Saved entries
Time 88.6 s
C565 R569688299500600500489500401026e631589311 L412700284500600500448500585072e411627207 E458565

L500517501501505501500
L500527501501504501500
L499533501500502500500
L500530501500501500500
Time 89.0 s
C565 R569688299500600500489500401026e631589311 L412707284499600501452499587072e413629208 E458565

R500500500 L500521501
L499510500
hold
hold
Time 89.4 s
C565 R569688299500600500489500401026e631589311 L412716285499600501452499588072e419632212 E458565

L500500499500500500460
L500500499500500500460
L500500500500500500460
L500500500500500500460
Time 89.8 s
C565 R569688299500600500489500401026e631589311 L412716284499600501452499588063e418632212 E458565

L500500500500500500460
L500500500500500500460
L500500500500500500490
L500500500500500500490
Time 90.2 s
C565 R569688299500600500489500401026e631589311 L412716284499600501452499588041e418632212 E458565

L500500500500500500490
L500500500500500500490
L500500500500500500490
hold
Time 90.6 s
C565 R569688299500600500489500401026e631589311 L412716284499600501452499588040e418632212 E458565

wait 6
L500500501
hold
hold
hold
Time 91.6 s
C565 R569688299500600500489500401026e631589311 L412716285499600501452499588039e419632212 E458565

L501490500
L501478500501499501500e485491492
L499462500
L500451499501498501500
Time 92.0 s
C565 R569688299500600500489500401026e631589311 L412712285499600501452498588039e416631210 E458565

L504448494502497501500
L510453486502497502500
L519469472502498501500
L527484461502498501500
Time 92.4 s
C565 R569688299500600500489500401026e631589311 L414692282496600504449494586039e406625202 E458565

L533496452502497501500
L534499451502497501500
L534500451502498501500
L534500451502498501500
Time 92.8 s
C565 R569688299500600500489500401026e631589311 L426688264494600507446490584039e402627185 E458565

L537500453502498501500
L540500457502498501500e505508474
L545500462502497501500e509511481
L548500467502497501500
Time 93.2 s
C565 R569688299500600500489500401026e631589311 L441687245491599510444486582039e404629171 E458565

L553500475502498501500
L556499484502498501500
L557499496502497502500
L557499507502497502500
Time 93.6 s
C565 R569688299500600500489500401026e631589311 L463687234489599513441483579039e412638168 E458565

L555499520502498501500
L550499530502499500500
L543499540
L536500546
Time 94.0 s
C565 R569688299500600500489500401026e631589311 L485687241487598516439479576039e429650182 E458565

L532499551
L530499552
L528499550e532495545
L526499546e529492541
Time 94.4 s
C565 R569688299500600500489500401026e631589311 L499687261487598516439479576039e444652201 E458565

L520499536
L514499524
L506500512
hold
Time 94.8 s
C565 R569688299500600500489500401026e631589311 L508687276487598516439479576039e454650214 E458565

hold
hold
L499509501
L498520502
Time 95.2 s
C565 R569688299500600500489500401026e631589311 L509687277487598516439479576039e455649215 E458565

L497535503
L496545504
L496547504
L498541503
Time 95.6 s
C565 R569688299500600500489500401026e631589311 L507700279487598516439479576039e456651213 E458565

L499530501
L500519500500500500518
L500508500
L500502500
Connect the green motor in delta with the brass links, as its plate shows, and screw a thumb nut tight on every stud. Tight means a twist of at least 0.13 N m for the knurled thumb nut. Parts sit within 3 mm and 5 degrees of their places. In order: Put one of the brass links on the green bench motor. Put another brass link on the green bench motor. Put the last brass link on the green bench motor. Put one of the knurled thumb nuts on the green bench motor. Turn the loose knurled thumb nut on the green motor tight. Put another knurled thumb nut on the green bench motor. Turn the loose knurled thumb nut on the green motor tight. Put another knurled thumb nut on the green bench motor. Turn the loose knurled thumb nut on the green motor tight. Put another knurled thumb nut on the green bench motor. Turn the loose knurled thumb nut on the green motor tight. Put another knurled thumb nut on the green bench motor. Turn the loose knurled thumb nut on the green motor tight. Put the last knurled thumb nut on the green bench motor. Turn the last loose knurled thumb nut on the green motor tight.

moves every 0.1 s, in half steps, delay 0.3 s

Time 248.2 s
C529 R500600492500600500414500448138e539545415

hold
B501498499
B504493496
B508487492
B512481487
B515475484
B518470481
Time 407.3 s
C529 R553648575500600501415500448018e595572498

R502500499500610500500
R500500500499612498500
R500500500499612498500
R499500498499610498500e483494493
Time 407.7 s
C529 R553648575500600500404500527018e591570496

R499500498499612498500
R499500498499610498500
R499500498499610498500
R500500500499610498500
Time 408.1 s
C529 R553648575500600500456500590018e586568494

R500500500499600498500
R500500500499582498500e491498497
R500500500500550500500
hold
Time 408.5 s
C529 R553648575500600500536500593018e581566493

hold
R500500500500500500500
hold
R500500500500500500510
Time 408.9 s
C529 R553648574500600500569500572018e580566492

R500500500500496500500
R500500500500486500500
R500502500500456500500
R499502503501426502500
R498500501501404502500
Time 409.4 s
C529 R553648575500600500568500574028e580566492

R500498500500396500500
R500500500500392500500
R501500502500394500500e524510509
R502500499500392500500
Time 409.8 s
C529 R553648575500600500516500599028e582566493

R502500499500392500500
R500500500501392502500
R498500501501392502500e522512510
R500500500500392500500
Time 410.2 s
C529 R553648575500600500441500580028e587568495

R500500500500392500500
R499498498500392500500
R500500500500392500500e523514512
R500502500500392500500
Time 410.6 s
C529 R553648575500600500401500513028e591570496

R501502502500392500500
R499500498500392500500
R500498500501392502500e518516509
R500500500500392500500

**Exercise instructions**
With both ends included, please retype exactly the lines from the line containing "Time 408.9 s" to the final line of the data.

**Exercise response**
Time 408.9 s
C529 R553648574500600500569500572018e580566492

R500500500500496500500
R500500500500486500500
R500502500500456500500
R499502503501426502500
R498500501501404502500
Time 409.4 s
C529 R553648575500600500568500574028e580566492

R500498500500396500500
R500500500500392500500
R501500502500394500500e524510509
R502500499500392500500
Time 409.8 s
C529 R553648575500600500516500599028e582566493

R502500499500392500500
R500500500501392502500
R498500501501392502500e522512510
R500500500500392500500
Time 410.2 s
C529 R553648575500600500441500580028e587568495

R500500500500392500500
R499498498500392500500
R500500500500392500500e523514512
R500502500500392500500
Time 410.6 s
C529 R553648575500600500401500513028e591570496

R501502502500392500500
R499500498500392500500
R500498500501392502500e518516509
R500500500500392500500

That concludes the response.